Everything is laid out nicely on a grid, with mouse-based controls and keyboard shortcuts to make everything flow as smoothly as possible. Levels begin with the dinosaurs safely in their hold and you staring at your inventory of colored arrows and other items, wondering where to put things to get the dinosaurs where they need to go. Use [Z] to cycle through your inventory, the mouse to place and rotate tiles, and tap the [spacebar] when you're ready to launch.
Different dinosaurs need to go different places, and they get there by different methods. Red dinosaurs, for example, need to make it to the red satellites and are the only ones who are affected by red directional arrows. Same goes for blue, yellow and green dinos with their respective tiles and goals. Gray items will affect all dinosaurs, meaning any dinosaur can trigger a gray switch or be guided by a gray arrow. In addition to sorting the dinosaurs into their respective satellites, many stages contain delicious snax that can be collected for the dinos when they get the munchies.
Analysis: Dinos in Space shares some similarities with a few other games, including the mega-challenging mobile puzzle game Trainyard and the underappreciated downloadable indie game Pragmatica. It has a distinctly more casual slant, though, presenting a streamlined interface and fewer inventory elements to worry about.
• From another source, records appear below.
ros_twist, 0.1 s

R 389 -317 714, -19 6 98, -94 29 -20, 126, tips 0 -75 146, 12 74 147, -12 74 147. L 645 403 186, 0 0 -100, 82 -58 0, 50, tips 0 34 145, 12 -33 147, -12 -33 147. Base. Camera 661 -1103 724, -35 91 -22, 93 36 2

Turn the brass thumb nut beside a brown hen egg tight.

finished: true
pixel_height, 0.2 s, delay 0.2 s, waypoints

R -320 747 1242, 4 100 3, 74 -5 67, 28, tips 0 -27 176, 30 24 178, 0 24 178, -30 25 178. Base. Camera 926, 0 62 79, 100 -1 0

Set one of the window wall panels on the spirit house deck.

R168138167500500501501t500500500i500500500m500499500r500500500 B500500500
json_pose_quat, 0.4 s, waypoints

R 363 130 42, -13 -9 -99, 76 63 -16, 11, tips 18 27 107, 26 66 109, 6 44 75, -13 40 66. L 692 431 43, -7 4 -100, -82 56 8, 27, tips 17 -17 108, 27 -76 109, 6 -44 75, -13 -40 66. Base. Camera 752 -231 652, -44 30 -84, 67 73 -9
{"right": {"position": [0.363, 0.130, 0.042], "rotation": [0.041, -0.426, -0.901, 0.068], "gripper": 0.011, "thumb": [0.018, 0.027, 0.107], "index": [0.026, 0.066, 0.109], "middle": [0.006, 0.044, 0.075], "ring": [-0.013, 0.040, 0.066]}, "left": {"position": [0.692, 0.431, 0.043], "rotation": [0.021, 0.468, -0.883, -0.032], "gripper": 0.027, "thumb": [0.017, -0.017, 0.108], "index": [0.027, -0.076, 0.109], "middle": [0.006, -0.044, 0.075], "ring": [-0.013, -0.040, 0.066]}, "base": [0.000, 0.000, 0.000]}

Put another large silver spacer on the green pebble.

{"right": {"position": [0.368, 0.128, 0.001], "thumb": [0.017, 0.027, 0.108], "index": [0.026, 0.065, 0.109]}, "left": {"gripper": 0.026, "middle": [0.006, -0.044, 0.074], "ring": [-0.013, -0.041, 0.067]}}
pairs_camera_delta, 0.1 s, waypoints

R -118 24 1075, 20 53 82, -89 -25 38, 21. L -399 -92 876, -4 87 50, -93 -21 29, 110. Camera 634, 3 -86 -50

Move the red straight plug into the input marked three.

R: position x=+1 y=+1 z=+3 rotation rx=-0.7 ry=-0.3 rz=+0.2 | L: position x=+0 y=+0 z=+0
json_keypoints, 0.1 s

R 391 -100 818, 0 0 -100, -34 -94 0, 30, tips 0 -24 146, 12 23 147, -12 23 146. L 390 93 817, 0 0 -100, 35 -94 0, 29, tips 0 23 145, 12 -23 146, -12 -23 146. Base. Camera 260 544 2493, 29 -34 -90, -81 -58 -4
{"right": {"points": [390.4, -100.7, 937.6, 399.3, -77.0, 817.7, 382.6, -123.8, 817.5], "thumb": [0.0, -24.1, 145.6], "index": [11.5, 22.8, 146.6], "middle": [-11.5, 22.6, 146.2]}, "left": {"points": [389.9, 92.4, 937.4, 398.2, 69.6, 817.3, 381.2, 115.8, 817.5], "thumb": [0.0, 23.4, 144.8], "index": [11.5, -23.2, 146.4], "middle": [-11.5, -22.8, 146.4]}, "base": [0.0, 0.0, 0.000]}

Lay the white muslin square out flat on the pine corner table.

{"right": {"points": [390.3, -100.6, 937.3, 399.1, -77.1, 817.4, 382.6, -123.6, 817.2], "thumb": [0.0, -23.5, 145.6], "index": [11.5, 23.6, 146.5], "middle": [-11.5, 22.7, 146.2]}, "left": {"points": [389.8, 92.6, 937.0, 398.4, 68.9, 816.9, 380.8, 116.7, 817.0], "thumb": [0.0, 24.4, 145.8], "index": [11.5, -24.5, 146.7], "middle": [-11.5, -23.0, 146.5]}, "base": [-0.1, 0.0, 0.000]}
Don't mistake "casual" for "easy", though. Some of the later levels are larger and wickedly complex, so if you're worried the difficulty has been scaled down, well... don't!
Here's a great bonus: a puzzle editor! Dinos in Space ships with a full-featured editor you can use to make levels just as complicated (or more so) than in the game. It doesn't take too long to get the basics down, and with a little planning you can pull of some great tricks. There's even support for playing user-made levels, which adds a nice bit of replayability to the 40+ level strong main game.
The interface in Dinos in Space is retro, to put it succinctly, and it almost feels like a classic C64 or DOS game from a few decades ago. It isn't clunky or awkward at any moment, though, so don't let the simple looks scare you. Even if you're frightened of keyboard shortcuts, everything in the game can be accomplished with the mouse.
A surprise puzzle game with a budget price, casual-friendly learning curve, internet-approved sense of humor, a beefy demo, and smartly-built levels. It's pretty much everything you could want from a logic puzzle game, including dinosaurs and snax!